All the above-mentioned information, as well as the official documents of the regime’s courts, only underline Ashtiani’s innocence of the trumped up murder charge.
Mina Ahadi,
Spokesperson
International Committee Against Stoning
International Committee Against Execution
August 17, 2010
Email: minaahadi@aol.com
Tel: 0049 (0) 1775692413
International Committee against Execution (ICAE)

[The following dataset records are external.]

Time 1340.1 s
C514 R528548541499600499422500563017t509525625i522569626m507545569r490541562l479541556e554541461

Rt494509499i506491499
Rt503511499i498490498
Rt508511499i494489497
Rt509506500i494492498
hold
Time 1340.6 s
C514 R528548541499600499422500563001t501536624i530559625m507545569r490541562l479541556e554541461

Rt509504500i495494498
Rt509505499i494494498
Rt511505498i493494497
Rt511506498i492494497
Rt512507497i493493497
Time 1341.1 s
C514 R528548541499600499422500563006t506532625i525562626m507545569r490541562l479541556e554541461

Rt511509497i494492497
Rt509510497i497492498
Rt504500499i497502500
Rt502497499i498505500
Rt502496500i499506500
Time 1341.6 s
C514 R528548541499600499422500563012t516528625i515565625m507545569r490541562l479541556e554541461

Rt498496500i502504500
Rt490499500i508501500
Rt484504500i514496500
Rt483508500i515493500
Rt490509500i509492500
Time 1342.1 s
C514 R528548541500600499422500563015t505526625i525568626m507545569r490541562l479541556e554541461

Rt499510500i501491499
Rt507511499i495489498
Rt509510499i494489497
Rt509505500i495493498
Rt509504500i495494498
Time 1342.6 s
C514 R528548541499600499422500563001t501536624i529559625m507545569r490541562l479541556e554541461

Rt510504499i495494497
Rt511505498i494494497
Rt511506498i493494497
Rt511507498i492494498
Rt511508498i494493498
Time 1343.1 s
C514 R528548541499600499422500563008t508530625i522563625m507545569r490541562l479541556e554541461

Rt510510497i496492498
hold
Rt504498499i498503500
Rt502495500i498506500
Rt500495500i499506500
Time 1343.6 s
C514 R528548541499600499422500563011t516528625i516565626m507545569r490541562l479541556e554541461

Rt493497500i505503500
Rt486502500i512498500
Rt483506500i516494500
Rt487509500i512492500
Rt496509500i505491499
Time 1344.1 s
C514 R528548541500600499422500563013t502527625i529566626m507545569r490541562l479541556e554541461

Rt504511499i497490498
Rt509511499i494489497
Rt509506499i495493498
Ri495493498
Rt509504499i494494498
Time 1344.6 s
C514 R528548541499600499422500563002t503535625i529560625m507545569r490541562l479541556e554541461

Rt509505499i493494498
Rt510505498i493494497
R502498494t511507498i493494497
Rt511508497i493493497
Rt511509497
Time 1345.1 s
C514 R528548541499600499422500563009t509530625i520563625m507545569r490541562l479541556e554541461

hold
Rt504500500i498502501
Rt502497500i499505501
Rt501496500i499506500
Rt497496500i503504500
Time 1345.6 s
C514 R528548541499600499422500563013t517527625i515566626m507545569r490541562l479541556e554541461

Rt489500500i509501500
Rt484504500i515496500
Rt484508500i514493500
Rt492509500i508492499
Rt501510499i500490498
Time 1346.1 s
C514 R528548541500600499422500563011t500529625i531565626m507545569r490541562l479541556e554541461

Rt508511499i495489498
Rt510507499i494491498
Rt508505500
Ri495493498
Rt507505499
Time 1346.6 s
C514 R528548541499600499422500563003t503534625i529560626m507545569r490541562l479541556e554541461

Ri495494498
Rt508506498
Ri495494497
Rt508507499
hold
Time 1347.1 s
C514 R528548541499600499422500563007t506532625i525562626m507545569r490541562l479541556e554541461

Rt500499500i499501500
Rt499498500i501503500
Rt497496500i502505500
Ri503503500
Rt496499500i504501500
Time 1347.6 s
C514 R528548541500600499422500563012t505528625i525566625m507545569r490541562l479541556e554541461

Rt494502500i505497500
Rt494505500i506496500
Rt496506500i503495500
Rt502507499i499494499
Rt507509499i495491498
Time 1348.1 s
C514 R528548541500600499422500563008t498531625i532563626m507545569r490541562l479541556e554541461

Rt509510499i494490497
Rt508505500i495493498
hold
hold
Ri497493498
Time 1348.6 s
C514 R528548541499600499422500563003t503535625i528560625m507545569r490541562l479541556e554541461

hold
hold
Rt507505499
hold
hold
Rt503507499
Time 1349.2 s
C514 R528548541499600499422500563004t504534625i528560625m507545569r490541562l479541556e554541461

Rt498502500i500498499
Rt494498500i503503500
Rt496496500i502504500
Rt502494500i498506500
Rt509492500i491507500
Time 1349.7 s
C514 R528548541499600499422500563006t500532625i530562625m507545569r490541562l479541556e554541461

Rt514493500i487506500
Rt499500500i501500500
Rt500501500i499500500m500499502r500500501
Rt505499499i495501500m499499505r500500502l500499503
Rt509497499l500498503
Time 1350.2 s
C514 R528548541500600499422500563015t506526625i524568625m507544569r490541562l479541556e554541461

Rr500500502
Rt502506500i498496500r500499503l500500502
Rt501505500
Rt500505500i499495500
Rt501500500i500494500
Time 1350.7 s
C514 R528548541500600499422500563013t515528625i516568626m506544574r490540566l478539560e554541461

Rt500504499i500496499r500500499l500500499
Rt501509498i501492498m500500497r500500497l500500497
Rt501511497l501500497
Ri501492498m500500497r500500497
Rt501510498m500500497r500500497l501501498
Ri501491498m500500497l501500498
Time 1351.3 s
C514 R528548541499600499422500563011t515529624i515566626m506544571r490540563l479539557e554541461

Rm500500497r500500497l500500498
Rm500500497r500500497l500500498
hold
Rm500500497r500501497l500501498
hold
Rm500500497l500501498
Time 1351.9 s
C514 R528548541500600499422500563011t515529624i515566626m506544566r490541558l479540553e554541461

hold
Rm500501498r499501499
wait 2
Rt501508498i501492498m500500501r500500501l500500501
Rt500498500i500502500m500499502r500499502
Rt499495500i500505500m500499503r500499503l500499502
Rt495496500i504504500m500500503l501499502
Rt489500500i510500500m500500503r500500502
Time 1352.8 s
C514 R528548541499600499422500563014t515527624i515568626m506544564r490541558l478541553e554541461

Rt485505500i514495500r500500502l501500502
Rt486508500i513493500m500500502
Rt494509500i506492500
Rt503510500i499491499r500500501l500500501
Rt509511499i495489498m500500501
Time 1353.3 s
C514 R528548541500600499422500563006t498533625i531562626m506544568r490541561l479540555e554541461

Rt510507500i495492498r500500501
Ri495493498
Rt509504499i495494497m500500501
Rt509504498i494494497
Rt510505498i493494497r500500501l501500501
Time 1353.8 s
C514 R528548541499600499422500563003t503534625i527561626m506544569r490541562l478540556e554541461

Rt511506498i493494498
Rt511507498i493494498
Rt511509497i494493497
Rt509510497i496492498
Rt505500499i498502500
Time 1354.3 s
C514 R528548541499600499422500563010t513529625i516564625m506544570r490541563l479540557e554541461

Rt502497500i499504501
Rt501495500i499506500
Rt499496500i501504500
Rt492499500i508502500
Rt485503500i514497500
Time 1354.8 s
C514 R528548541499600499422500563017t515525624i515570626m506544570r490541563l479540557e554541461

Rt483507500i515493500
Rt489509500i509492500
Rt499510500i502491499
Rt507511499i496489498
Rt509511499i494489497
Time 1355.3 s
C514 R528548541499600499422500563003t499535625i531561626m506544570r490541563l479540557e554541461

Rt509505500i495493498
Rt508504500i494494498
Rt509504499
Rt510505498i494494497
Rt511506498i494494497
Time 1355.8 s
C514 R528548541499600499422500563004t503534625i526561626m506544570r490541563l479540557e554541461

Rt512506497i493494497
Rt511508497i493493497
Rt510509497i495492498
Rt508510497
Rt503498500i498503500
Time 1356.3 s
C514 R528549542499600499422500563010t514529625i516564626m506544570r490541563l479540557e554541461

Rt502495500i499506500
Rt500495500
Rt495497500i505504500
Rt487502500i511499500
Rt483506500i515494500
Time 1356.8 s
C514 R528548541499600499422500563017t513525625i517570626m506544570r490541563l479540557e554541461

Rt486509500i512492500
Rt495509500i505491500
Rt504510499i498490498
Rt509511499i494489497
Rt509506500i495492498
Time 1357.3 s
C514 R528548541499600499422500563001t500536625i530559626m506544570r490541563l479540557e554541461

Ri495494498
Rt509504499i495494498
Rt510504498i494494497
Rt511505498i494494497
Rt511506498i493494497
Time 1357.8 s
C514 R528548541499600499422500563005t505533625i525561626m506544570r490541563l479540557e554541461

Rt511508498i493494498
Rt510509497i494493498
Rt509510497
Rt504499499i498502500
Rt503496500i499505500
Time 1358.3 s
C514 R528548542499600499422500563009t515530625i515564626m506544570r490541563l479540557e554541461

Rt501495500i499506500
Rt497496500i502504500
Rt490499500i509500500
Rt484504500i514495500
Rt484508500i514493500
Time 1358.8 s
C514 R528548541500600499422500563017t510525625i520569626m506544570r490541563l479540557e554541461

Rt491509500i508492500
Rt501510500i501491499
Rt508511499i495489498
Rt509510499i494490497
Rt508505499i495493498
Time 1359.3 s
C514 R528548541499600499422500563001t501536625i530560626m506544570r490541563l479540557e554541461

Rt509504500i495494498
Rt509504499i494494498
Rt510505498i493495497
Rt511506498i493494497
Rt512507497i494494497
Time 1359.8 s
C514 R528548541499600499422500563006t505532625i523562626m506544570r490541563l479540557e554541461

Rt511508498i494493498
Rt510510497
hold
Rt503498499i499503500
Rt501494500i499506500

www.notonemoreexecution.org
International Committee against Stoning (ICAS)
www.stopstonningnow.com
Nonsense. You are politicizing the case of a woman who was sentenced to death for murder. I am not judging whether she was involved in murder or not, I am just stating the facts. I am sure the Iranian Judiciary will come up with a decision and carry it out. If you people are seriously against stoning, by confrontation and threat you will not get anywhere. Engagement and reasoning goes a lot further. Execution is what you people should focus on, and find reasoning within the Islamic law (there are plenty) to persuade the government of Iran to first reduce and then stop all executions. If you are just anti-Iran for whatever reason, please stay out of this humanitarian (banning executions) because your confrontational attitude is hurting the cause, considerably, particularly in Iran.